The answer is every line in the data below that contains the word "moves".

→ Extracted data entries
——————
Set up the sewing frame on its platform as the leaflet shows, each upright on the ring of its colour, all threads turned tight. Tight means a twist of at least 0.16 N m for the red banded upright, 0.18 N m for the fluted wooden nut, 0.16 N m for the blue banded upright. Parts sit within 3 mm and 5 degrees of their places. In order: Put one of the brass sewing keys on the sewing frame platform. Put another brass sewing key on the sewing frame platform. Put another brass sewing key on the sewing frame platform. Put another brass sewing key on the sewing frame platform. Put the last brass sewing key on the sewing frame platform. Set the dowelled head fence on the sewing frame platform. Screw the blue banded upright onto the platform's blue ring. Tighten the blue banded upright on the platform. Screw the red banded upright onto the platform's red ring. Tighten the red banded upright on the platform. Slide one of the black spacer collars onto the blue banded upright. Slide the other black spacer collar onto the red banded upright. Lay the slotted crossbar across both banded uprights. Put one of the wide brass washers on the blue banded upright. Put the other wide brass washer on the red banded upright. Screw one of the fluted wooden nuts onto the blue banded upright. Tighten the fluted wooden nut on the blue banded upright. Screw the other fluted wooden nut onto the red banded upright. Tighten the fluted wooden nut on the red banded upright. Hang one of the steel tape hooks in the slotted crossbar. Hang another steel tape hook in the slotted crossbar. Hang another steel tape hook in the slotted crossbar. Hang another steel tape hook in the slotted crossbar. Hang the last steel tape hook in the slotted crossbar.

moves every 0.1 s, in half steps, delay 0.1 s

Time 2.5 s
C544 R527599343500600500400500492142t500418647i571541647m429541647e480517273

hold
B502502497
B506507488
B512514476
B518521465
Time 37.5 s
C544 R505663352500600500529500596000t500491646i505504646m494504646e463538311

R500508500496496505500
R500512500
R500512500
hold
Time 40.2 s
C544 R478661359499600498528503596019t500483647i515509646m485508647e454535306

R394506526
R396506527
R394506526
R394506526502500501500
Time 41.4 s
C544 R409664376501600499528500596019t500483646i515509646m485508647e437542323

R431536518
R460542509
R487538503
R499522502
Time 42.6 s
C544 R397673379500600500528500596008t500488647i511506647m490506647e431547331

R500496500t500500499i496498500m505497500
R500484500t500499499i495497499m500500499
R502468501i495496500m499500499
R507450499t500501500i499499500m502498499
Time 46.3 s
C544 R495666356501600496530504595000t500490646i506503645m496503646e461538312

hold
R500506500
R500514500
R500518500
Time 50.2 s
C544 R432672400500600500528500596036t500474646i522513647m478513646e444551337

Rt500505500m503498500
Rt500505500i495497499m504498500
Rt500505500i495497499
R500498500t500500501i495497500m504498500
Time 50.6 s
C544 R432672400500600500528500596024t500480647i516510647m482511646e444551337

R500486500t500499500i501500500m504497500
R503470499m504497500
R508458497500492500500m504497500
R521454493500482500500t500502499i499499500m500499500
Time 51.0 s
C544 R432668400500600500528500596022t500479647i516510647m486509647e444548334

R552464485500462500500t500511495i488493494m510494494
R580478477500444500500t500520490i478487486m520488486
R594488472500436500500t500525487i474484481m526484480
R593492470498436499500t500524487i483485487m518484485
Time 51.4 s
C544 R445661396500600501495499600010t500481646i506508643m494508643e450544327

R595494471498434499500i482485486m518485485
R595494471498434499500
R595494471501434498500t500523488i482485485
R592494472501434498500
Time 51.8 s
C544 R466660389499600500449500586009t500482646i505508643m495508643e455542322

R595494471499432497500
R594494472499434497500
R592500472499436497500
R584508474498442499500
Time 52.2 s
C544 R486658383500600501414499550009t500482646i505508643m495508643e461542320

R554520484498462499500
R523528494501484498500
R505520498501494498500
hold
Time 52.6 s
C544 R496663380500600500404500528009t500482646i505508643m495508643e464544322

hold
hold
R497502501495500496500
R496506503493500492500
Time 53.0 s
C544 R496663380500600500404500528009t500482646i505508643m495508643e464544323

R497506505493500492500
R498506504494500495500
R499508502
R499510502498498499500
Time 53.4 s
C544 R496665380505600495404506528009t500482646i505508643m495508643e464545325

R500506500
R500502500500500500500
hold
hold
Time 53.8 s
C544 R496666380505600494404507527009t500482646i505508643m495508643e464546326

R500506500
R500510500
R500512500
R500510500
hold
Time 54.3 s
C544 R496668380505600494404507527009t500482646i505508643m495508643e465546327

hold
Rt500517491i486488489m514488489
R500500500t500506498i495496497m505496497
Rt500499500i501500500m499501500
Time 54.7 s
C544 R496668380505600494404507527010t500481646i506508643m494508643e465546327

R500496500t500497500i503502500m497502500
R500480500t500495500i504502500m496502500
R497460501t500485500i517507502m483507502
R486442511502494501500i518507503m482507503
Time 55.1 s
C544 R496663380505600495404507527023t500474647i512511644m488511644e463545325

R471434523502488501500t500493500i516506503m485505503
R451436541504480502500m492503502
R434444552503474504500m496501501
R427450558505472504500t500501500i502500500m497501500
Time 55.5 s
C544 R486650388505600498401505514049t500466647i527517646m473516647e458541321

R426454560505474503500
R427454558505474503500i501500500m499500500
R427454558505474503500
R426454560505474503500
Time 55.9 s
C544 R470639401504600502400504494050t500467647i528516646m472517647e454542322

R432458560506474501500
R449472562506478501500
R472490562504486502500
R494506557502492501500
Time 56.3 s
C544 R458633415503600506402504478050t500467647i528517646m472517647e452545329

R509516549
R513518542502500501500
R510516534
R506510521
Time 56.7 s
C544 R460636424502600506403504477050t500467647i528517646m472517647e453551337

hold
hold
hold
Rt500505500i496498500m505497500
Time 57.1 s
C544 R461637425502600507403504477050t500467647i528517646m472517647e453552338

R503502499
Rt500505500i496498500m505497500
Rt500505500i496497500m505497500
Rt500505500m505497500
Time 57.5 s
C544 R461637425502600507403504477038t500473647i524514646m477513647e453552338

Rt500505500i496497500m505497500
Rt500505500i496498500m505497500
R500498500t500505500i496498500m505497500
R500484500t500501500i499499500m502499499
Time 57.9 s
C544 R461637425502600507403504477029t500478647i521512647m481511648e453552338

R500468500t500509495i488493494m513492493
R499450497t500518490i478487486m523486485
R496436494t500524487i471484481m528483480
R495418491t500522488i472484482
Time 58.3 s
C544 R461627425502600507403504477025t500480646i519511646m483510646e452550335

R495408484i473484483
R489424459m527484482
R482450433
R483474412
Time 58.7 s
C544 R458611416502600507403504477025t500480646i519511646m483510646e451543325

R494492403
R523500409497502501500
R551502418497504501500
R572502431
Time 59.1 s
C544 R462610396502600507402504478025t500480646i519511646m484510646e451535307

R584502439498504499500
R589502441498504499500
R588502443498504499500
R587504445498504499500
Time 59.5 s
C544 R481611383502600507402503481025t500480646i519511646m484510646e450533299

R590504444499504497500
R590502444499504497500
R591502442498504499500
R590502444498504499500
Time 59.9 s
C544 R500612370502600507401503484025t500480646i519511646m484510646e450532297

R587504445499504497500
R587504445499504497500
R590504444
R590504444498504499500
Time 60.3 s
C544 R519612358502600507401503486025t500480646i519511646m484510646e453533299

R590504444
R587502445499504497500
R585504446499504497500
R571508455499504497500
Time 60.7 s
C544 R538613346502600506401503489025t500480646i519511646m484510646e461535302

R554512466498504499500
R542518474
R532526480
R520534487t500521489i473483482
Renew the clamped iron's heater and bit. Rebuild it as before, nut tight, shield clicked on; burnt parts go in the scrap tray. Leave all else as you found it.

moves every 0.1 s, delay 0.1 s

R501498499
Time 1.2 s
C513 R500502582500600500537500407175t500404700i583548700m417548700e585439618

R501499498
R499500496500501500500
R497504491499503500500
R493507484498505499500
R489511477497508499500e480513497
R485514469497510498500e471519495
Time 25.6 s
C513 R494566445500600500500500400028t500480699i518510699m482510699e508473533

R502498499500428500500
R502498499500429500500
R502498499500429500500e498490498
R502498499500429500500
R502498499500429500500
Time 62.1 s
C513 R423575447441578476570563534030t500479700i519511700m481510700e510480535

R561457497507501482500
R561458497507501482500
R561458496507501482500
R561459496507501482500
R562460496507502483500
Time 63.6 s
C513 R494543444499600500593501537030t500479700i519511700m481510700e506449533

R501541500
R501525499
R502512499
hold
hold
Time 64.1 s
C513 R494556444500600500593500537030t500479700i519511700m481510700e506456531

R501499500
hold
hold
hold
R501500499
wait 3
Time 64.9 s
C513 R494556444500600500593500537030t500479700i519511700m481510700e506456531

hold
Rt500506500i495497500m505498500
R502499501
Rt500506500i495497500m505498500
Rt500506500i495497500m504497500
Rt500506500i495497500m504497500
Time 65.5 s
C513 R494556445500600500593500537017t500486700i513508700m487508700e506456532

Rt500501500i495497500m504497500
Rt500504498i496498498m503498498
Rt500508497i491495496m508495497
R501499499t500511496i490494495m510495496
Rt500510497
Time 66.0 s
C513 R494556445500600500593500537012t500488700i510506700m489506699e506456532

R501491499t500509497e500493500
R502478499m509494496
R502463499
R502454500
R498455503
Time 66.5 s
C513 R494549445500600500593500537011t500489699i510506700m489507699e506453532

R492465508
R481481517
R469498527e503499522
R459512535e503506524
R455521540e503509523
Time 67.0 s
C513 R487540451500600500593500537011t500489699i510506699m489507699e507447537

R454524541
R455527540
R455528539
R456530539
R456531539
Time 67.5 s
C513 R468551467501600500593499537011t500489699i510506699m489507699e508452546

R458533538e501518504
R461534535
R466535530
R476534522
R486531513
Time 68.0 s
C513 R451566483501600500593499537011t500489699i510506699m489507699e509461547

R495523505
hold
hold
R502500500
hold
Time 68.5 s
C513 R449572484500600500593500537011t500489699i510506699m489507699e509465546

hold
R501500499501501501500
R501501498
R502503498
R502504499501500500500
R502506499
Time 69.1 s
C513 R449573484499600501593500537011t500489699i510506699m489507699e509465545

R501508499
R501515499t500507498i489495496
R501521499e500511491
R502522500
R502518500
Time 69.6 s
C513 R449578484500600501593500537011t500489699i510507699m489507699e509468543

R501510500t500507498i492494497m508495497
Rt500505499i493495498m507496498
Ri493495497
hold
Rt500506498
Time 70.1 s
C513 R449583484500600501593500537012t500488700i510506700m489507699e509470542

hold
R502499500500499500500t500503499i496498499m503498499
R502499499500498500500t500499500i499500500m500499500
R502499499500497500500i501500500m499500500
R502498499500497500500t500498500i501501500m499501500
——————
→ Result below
moves every 0.1 s, in half steps, delay 0.1 s
moves every 0.1 s, delay 0.1 s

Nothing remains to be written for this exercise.